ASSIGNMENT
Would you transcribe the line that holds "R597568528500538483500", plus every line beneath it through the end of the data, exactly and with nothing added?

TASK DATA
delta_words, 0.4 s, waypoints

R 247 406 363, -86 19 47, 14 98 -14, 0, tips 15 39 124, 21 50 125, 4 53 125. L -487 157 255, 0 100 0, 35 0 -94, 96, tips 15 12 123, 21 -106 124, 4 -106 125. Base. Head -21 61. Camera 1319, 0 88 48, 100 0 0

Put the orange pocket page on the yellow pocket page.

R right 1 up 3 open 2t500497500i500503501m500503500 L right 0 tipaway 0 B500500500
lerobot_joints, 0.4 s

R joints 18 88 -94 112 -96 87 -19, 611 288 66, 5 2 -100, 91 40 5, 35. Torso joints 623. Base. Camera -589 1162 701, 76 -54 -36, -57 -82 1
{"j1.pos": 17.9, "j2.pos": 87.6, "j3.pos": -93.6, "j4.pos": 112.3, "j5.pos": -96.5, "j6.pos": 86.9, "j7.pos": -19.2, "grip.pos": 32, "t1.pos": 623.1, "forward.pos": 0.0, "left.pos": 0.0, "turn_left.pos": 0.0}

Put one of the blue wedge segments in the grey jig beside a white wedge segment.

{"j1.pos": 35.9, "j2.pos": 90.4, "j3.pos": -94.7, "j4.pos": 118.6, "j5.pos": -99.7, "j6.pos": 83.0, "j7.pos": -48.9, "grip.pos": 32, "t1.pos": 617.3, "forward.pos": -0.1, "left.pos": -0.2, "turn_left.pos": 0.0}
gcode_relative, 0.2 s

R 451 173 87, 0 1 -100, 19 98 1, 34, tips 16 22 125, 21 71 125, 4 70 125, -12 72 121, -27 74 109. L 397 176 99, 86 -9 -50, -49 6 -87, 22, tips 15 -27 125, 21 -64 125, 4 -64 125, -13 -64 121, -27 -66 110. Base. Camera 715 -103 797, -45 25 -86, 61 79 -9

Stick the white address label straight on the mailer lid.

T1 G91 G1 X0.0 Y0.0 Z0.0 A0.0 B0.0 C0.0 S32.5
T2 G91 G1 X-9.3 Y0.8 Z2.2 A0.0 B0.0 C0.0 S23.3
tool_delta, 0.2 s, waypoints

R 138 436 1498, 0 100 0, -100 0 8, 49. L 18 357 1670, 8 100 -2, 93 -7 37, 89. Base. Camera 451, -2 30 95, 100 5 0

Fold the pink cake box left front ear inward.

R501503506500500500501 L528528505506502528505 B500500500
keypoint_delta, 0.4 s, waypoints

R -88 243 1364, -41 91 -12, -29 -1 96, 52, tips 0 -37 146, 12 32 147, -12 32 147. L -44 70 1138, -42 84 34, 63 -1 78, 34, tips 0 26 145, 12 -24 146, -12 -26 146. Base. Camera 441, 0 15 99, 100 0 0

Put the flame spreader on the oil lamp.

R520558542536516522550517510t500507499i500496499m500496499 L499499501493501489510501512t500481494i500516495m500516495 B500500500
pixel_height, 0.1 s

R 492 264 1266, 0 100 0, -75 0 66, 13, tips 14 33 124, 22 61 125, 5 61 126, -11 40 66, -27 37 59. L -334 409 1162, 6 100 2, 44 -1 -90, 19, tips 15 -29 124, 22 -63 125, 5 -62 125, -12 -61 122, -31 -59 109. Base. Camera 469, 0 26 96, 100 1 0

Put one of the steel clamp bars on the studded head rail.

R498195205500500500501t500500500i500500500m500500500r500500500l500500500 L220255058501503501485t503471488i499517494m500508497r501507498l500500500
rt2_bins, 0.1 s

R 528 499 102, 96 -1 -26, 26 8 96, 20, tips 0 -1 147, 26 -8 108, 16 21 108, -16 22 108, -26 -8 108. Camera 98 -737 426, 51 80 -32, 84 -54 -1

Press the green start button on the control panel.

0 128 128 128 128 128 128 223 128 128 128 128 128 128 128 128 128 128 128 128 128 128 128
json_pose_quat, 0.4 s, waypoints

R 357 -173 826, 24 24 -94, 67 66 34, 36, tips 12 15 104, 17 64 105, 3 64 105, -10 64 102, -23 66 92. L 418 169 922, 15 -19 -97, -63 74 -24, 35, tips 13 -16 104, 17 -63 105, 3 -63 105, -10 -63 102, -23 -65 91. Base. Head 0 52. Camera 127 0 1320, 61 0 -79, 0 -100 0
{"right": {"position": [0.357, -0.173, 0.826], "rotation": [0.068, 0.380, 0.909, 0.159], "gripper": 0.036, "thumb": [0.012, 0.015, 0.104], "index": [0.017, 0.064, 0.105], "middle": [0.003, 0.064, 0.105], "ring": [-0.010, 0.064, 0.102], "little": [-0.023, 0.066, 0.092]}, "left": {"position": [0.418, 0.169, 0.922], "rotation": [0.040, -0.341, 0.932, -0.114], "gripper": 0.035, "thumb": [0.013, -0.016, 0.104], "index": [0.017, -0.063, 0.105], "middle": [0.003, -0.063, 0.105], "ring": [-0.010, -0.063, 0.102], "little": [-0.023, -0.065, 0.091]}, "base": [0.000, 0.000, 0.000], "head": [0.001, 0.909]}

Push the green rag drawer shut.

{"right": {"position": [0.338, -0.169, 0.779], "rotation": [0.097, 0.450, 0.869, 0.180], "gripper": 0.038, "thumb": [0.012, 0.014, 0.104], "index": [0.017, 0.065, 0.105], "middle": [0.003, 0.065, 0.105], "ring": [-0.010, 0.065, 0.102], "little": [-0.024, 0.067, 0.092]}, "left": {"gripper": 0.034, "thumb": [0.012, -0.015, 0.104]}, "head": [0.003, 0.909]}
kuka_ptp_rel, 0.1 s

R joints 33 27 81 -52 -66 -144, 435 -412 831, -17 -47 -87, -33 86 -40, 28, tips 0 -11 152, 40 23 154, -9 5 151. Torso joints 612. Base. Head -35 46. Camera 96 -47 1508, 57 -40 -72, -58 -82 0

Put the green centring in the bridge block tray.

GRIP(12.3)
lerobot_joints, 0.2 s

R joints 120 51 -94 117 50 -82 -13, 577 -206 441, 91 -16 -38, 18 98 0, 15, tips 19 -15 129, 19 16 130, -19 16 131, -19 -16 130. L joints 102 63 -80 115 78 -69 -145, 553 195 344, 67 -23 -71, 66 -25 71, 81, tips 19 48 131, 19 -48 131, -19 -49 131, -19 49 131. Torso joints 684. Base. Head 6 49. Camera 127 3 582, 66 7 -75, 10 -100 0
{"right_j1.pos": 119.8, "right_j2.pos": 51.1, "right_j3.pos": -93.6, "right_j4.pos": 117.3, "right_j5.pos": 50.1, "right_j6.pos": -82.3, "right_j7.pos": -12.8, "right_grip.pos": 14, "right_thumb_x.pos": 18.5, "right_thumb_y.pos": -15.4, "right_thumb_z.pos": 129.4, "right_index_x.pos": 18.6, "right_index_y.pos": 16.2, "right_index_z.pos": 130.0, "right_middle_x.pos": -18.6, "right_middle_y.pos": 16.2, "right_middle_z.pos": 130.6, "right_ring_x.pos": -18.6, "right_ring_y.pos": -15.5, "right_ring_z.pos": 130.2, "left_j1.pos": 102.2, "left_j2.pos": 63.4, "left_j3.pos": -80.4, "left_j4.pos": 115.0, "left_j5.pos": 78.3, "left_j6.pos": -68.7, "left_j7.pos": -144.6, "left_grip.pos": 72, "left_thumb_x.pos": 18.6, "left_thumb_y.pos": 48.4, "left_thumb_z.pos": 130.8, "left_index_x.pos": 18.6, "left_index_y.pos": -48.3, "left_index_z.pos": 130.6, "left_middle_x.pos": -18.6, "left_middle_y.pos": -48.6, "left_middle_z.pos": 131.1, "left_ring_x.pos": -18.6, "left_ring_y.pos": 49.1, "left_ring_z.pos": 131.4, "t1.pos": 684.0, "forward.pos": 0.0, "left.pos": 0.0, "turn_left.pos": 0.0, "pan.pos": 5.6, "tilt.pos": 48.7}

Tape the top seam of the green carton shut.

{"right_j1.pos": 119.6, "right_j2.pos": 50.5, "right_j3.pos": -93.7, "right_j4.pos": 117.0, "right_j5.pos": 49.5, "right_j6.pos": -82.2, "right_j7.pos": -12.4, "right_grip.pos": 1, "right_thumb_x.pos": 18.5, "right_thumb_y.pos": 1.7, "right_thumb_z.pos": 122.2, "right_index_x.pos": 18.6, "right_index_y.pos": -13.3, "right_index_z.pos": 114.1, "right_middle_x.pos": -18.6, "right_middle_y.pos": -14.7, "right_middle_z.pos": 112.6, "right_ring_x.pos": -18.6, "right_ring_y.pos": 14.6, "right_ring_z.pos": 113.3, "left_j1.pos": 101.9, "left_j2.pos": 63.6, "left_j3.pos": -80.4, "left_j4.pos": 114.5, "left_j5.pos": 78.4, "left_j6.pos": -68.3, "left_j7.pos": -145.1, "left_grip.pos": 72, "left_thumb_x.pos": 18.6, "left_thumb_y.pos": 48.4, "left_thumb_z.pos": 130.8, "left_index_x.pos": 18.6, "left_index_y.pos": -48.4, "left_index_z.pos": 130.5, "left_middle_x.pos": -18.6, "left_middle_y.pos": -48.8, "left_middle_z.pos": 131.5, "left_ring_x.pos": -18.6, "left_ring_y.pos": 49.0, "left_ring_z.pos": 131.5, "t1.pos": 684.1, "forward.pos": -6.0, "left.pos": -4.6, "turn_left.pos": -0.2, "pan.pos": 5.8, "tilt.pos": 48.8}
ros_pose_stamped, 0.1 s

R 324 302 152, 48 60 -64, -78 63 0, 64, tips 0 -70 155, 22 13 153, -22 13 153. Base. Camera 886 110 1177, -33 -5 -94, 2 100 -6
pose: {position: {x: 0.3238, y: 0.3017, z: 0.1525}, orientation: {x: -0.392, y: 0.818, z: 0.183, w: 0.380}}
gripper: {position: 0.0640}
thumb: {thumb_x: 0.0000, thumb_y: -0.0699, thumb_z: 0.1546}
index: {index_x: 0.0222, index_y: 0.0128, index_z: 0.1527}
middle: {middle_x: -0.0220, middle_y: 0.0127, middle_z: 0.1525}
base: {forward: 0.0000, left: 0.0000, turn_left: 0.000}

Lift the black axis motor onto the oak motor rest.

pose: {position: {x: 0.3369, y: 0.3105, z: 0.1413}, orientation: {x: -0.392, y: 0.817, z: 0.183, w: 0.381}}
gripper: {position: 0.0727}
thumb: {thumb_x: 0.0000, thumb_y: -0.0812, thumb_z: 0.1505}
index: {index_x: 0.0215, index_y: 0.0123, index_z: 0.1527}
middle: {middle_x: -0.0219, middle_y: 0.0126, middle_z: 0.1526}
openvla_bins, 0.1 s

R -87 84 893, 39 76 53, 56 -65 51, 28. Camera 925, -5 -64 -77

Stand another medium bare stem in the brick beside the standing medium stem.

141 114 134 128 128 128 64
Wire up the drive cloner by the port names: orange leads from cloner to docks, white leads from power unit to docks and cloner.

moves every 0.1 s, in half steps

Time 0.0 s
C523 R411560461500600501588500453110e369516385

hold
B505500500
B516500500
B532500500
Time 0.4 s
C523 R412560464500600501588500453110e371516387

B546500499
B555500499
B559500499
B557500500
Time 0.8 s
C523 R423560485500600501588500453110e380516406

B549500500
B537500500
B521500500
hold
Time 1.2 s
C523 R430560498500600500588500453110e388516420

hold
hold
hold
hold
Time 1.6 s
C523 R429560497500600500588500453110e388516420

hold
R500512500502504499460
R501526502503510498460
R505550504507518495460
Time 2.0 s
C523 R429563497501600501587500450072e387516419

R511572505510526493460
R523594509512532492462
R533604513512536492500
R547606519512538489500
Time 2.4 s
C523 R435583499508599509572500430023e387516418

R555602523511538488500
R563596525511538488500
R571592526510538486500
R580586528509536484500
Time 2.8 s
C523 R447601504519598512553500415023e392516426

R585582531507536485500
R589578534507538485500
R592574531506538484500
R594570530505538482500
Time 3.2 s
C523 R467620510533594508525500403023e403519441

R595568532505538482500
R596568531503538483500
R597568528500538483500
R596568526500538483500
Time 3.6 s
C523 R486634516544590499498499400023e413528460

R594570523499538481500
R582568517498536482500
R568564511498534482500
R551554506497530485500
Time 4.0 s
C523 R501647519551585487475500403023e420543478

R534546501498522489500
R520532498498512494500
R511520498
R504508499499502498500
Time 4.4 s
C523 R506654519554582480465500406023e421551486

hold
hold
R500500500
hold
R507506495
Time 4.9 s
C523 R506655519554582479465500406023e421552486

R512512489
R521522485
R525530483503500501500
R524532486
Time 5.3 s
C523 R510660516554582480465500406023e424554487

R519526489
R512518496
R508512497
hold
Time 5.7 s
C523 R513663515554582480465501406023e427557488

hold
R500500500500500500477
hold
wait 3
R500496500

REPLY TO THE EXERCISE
R597568528500538483500
R596568526500538483500
Time 3.6 s
C523 R486634516544590499498499400023e413528460

R594570523499538481500
R582568517498536482500
R568564511498534482500
R551554506497530485500
Time 4.0 s
C523 R501647519551585487475500403023e420543478

R534546501498522489500
R520532498498512494500
R511520498
R504508499499502498500
Time 4.4 s
C523 R506654519554582480465500406023e421551486

hold
hold
R500500500
hold
R507506495
Time 4.9 s
C523 R506655519554582479465500406023e421552486

R512512489
R521522485
R525530483503500501500
R524532486
Time 5.3 s
C523 R510660516554582480465500406023e424554487

R519526489
R512518496
R508512497
hold
Time 5.7 s
C523 R513663515554582480465501406023e427557488

hold
R500500500500500500477
hold
wait 3
R500496500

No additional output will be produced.